Tirado Yepes agrees that he feels an attraction towards Pop Art. One of his major impulses has been to humanize those mass reaching characters like comic characters, with common problems as any human living in an everyday environment. Nevertheless, his major contribution has been his personal language representing these themes, which indeed resembles Pop Art, but has a twist that Tirado Yepes has achieved after years of investigation and research. In searching for his own expression, he decided to recycle an already existing man-made material, changing its original purpose.

He opts to use an approximate 600-pantone-color chart from exterior paints at home improvement stores. The strategic combination of these samples based on the principles of collage: cutting and pasting produce a marvelous pixel-like image of outstanding beauty and allure. In the digital realm, a pixel is the smallest chromatic unit of an image. In Tirado Yepes artistic expression this concept is inverted creating an interesting game as a result of his investigation. He manually cuts one-color pieces, positions and pastes them over the canvas, looking to create a desired image. In some instances he applies small touches of color over the canvases. This technique, also known as “anti-pixel” by some art critique, simulates the pixelated look of an over-zoomed digital picture; however, when viewed in detail, is clear that the process as very different in Tirado Yepes work, as he begins breaking the digital logic: instead of taking the image to its minimum chromatic expression, he builds off that minimum expression. In fact, they are not realistically minimal since the materials (paint samples) used by the artist measure approximately 10 x 10 cm.

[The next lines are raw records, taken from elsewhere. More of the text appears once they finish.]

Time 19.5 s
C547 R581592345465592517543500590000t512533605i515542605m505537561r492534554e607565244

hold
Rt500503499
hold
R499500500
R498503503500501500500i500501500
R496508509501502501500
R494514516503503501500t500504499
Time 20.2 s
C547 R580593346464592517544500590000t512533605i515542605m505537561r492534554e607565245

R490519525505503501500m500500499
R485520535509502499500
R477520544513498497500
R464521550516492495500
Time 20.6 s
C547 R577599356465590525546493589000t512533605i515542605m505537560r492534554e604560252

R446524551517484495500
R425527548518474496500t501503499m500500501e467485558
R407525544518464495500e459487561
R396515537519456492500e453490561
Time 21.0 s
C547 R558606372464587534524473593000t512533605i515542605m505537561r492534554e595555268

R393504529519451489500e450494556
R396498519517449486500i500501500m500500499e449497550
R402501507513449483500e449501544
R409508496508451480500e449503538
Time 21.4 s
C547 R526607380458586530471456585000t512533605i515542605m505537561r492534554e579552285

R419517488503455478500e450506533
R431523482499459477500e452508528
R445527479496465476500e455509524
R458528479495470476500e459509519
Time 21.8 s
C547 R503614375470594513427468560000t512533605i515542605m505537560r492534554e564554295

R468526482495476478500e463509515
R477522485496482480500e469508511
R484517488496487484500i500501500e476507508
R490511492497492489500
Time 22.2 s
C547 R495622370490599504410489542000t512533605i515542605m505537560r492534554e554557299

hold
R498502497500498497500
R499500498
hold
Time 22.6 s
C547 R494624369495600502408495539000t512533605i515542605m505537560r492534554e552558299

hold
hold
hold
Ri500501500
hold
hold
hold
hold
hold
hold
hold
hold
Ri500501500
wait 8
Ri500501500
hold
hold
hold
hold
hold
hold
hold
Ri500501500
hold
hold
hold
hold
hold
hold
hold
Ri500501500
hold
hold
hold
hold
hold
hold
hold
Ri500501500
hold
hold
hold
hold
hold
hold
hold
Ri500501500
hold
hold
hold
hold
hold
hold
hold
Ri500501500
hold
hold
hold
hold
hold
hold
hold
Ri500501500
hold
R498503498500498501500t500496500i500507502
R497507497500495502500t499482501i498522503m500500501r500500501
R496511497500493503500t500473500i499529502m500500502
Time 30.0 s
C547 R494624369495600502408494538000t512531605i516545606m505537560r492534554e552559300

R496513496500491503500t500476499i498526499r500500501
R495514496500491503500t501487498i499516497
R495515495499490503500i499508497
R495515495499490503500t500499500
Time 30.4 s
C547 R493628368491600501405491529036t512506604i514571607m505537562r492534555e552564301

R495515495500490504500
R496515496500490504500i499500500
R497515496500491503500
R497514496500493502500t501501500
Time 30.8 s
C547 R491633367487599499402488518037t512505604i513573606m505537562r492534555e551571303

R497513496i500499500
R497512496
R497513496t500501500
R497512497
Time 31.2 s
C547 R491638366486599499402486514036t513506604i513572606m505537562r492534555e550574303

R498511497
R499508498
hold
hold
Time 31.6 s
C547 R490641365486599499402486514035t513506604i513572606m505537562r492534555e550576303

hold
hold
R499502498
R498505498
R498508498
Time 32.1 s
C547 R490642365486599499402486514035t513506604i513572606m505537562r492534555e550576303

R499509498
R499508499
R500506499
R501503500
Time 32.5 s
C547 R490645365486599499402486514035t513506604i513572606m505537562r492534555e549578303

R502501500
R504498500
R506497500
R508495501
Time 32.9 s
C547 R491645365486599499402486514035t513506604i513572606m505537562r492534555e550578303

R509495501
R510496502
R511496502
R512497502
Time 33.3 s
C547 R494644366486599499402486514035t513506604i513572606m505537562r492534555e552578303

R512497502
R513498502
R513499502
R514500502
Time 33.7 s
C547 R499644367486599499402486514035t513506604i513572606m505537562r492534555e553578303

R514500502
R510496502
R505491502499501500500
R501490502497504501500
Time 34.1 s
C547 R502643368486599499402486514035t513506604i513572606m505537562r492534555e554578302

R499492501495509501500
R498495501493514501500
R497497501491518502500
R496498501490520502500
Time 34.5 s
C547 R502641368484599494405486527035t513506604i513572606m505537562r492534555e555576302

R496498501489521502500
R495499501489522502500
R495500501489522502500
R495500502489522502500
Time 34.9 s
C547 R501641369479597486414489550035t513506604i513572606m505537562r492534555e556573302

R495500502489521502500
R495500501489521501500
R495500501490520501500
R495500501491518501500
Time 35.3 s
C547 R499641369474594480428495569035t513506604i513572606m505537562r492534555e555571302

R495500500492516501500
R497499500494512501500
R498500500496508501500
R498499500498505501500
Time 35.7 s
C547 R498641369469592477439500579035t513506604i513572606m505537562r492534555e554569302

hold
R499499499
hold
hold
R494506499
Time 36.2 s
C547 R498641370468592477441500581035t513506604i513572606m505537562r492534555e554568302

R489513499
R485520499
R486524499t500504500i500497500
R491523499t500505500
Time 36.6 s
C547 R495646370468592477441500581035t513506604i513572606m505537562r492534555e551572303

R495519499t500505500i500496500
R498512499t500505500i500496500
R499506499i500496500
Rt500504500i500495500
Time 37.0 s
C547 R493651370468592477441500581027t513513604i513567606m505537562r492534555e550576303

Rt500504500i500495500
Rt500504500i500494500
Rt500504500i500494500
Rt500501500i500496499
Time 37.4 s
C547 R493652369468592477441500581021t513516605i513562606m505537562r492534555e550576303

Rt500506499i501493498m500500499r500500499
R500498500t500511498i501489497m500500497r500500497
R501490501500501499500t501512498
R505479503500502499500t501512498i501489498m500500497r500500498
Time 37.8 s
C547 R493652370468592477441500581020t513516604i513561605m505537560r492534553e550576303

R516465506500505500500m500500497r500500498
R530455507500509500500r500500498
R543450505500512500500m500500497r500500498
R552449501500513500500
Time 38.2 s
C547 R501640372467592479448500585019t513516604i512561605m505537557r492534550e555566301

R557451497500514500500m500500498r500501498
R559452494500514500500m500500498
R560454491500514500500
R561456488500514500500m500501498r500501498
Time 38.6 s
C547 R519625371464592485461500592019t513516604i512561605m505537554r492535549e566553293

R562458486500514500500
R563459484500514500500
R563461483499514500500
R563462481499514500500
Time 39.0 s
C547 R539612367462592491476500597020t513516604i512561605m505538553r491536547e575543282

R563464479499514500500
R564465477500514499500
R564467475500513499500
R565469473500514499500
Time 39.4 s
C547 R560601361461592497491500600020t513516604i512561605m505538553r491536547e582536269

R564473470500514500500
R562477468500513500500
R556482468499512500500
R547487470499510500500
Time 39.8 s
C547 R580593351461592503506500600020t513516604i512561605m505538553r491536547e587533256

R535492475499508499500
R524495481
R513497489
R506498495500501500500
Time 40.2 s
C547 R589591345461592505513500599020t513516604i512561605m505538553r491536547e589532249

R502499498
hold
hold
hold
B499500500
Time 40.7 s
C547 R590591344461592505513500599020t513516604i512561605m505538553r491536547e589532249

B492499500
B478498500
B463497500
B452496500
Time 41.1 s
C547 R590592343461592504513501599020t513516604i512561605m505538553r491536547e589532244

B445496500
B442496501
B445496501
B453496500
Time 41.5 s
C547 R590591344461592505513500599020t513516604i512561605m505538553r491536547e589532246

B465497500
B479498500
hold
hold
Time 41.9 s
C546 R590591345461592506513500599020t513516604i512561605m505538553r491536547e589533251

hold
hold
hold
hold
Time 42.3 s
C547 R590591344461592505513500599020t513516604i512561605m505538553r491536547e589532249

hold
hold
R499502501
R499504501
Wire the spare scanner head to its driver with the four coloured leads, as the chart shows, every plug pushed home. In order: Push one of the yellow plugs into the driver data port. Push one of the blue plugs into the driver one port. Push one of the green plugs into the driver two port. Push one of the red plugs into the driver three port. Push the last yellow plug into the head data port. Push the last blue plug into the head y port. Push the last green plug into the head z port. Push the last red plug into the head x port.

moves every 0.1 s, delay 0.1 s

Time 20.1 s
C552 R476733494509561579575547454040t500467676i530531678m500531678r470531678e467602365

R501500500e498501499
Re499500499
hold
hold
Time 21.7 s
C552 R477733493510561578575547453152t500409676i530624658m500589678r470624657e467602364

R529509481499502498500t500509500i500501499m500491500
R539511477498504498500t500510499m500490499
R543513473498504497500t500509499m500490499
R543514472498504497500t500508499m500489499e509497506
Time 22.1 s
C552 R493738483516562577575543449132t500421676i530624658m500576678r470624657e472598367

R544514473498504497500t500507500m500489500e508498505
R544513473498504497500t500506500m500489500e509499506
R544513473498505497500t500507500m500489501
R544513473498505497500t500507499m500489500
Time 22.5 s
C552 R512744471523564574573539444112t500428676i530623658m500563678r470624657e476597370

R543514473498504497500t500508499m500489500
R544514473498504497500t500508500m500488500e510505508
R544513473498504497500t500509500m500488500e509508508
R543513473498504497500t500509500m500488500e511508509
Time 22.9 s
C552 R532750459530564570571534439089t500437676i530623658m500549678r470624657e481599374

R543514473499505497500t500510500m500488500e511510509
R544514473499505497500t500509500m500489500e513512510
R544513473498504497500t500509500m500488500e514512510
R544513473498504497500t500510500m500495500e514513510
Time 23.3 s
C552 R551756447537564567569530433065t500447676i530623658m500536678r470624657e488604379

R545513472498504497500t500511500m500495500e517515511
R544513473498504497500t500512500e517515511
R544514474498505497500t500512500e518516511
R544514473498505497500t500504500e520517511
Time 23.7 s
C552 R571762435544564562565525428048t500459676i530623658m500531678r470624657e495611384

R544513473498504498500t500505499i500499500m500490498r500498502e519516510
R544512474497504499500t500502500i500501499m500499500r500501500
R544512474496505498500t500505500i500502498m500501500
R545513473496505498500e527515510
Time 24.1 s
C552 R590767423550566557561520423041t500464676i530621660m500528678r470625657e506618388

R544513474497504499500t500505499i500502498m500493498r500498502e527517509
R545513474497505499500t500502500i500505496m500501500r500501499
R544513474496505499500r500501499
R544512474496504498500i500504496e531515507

Using this technique, Tirado Yepes has created portraits of internationally recognized characters (presidents, renowned politicians, and artists) and pop culture icons (Marilyn Monroe, Monalisa, and cartoon characters, among others).

He has participated in numerous collective art exhibitions, like Nobe 67 Art (Miami, 2008), Art Shangai 2010 and 2011, Florencia’s Biennal (2011), Mérida-Mexico Biennal, among others.

Individual exhibitions

  • 2001 Weston Community Center, Weston, Florida, U.S.
  • 2002 The Venezuelan Center of Art, New York, U.S.
  • 2002 Honoring The Ávila, Venezuelan Consulate, Miami,U.S.
  • 2003 NPTI Gallery, Miami, U.S.
  • 2004 Government Center of Fort Lauderdale, U.S.
  • 2004 Gallery NAPP, Weston, Florida, U.S.
  • 2005 Bolivarian Hall of Washington DC, U.S.
  • 2005 Venezuelan Embassy, Washington DC, U.S.
  • 2005 Venezuelan Consulate, Miami, U.S.
  • 2006 Sala Aires, Córdoba, España.
  • 2007 Doral Conservatory and School of Arts, Doral, Florida, U.S.
  • 2009 Power Museum, Coral Gables, Florida, U.S.
  • 2010 Curator's Voice Gallery, Wynwood, Florida, U.S.
  • 2011 Alma Fine Art, Wynwood, Florida, U.S.
  • Awards

  • 2000 Venezuelan Consulate, Miami, U.S.
  • 2002 Venezuelan Consulate, Miami, U.S.
  • 2003 New Professions Technical Institute, Miami, U.S.
  • 2004 Tercer Premio de Escultura, Premio Internacional, Córdoba, España.
  • 2005 Venezuelan Embassy, Washington, U.S.
  • 2005 Venezuelan Consulate, Miami, U.S.
  • 2005 10th Latin Art Festival, Atlanta, U.S.
  • 2006 Artist of the Month, Doral Conservatory and School of Arts, U.S.
  • 2008 Museo de Aire, Córdoba, España.